Il peschereccio di legno ha il motore in avaria: si rischia un naufragio. A bordo ci sono 227 persone, tra cui 40 donne e 57 bambini, tutti siriani e palestinesi. Non molto distante un gommone con a bordo 96 africani subsahariani sta colando a picco. Il finale della storia questa volta è diverso. I 300 naufraghi sono stati salvati in due operazioni ravvicinate da Phoenix I, la prima imbarcazione di salvataggio finanziata interamente da privati. Appartiene al Migrant offshore aid station (Moas), la missione di salvataggio in mare finanziata da Regina e Christofer Catrambone, due imprenditori che dopo il naufrago di Lampedusa dello scorso 3 ottobre hanno deciso di impegnarsi per salvare le vite dei migranti.

Lei calabrese, lui americano, vivono a Malta da 7 anni, dove hanno costituito Tangiers group, un’agenzia che offre assicurazioni, aiuti in caso di emergenza e intelligence nelle zone più pericolose del mondo. Una volta recuperati, i naufraghi sono rimasti sulla Pheonix, un’imbarcazione di 40 metri, per circa 24 ore. L’equipaggio ha dato loro coperte, snack, acqua, un kit medico di primo soccorso. Per una ragazza diabetica è stato necessario chiamare un medico dalla Guardia costiera italiana, intervenuto per farle un’iniezione di insulina.

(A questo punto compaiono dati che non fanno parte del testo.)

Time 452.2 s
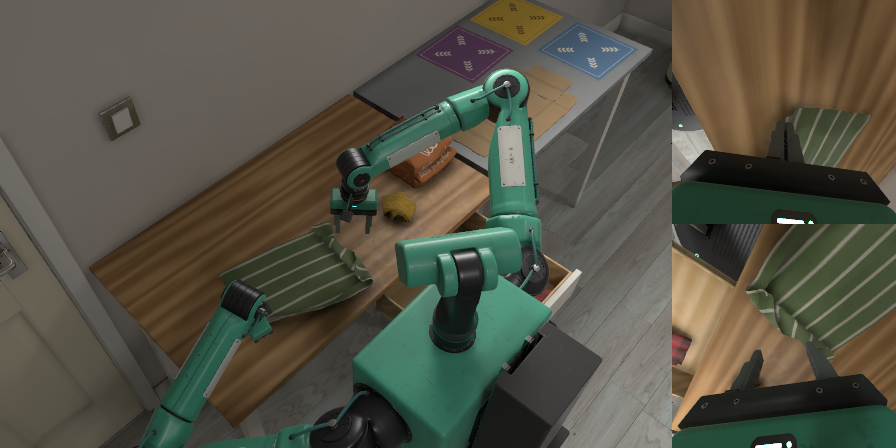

Dopo i primi soccorsi, i naufraghi sono stati portati sulla nave San Giusto della Marina militare, che li ha portati a terra.

Certo, l’equipaggio della Phoenix I, in tutto 16 persone, tra cui due ex militari della marina maltese, non si aspettava che il primo salvataggio sarebbe stato così: finché a bordo ci sono tra i 60 e gli 80 migranti, la nave può concludere la missione e restare in mare. Con 300, deve rientrare in porto per rifornirsi di acqua, cibo, giubbotti di salvataggio, per sterilizzare l’ambiente. Salperà di nuovo venerdì 5 settembre e resterà in mare per altri 15-20 giorni per poi fermarsi per altri due. Così fino alla fine di ottobre, tempo per cui è prevista la missione.

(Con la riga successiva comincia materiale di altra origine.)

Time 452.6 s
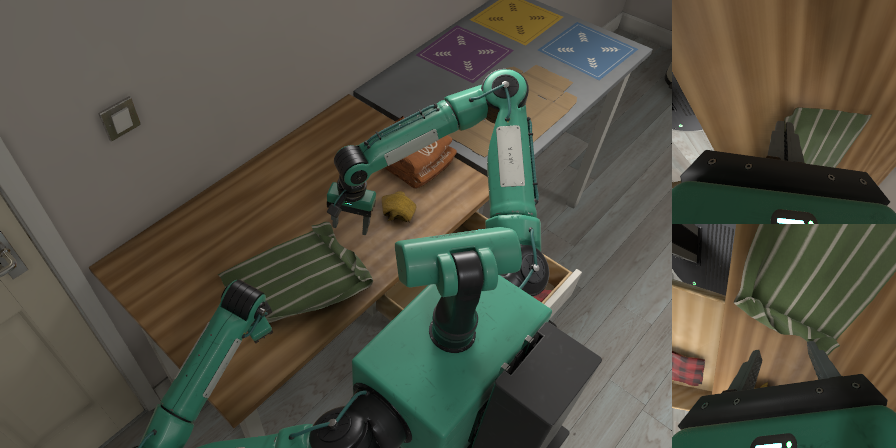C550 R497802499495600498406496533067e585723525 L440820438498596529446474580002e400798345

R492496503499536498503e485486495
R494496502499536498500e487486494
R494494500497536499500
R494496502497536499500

“Tutti i nostri programmi sono indicativi: dipenderà dal mare e dal numero di persone che abbiamo a bordo”, spiega Regina Catrambone, la fondatrice di Moas. Per un mese di operazioni, serviranno 350 mila euro, che andranno per il pagamento degli stipendi dell’equipaggio, per il noleggio della flotta (oltre alla Phoenix ci sono due gommoni e due droni per individuare le “carrette del mare” in difficoltà) e per i costi di carburante. Affinché il Moas continui, serve che vada bene la raccolta fondi lanciata dal progetto, finora arrivata a circa 2 mila euro. Tra i donatori più generosi al momento c’è l’ong statunitense Medical Bridges.

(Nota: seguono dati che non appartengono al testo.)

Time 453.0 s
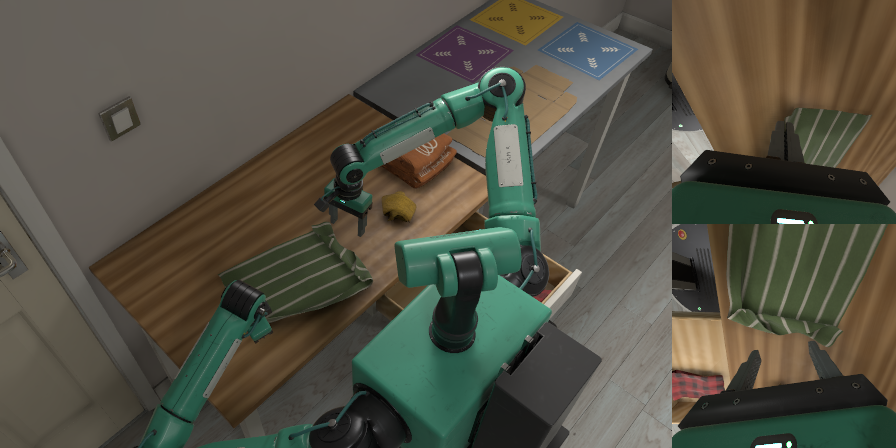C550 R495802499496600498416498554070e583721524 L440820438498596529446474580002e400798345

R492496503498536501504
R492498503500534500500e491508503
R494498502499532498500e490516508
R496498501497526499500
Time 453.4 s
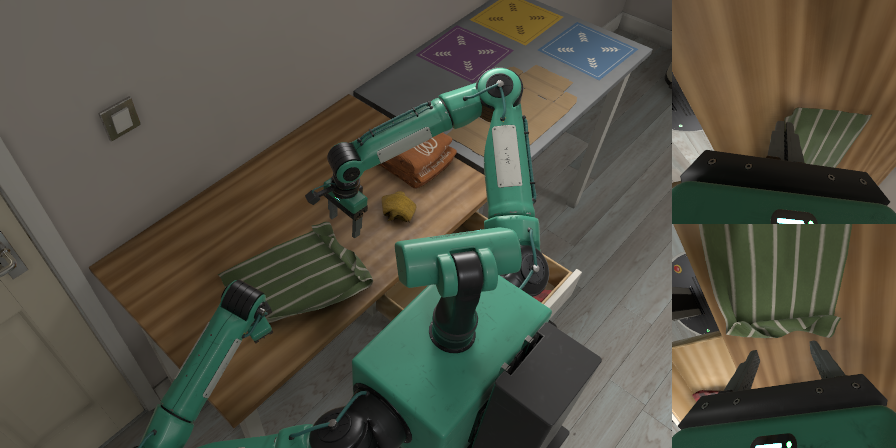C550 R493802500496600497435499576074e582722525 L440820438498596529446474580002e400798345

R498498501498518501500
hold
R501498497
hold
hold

“Avremmo potuto aspettare, raccogliere abbastanza soldi per coprire i costi e poi partire. Ma chissà quanto sarebbe servito. Invece abbiamo deciso di anteporre le vite dei migranti al denaro”, aggiunge Catrambone. Le difficoltà per prendere il mare sono state molte e non solo di natura economica. “Ci sono tanti modi per ostacolare: alcuni palesi, altri più nascosti”, continua Catrambone. Per capire a che cosa si riferisce Catrambone, basta guardare che bandiera batte Phoenix I: quella del Belize. “La burocrazia maltese ci avrebbe richiesto troppo tempo invece dovevamo partire subito”, commenta.

Nessuna competizione con Mare Nostrum o con le navi maltesi: “Siamo una missione d’appoggio”. E l’auspicio è che, qualunque decisione prenda l’Europa sulle missioni di pattugliamento dei confini, le navi in mare non manchino: “Più saremo maggiori saranno le possibilità d’intervenire”, conclude Catrambone.